闻言慕容也露出苦恼的表情,这个禅主出世的消息如天坠流星,到底是怎么传出来的模糊不清,但灵均出世,各方涌动都已经是不争的事实。
“这就是钥匙了,”云左淡淡道,“谁先找到禅主,谁就能占据主动。但是在这之前,离煌兄你真的不考虑先让你的人让我们吃饭吗?”
慕容咳嗽起来。
离煌冷冷看她一眼,拿过密信,薄薄的纸张在他手中缓缓化作粉末,然后起身头也不回地离开,只留给屋内两人一个高颀的背影。
慕容露出钦佩的神情,“离煌大哥应该也是要突破入天境了吧?”
云左也罕见地露出赞赏的表情,她点头道,“他的境界是自己一剑一剑悟出来的,无论是借助小平儿气运的灰老还是食人内力勉强突破天境的阴康,都没有可能与他相比。只是……”
“你的意思是,这次阴冥教的余孽也会参与进来?”
“是啊,不止是他,北临、地网,再加上那些还没暴露出来的势力。”顿了顿,她突然有些无奈,“到时候我们两个恐怕要拖后腿了。”

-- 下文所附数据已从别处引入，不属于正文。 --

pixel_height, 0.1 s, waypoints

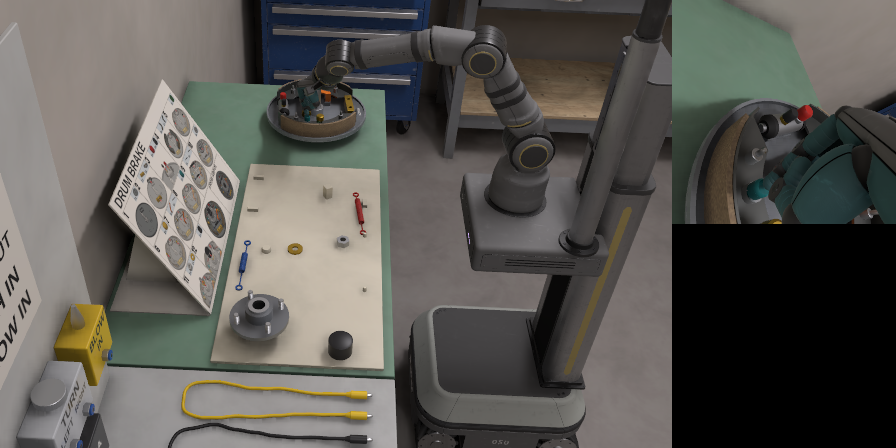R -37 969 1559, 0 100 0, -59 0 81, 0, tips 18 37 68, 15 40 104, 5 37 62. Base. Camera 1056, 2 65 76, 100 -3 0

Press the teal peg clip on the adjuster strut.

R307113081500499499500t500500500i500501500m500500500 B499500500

慕容扶露隐于袖中的手蓦地收紧,他吸了一口气,面色镇定地笑道,“料他是什么牛鬼蛇神,在这里都得趴着,我又不是不知道姐姐的布置向来滴水不漏,何苦吓我?”
云左噗嗤一声笑出来,“唉,确实长大了,逗起来一点儿都不好玩。我还是出去问问灯会上有什么新鲜玩意儿吧。”
慕容目送她出门,待目光中再看不到她的背影时,他脸上的笑眨眼被苦涩吞没。
他露出袖中的手,因为太过用力已经抓破了皮,隐约有血迹。他却仿佛全无知觉般毫不在意。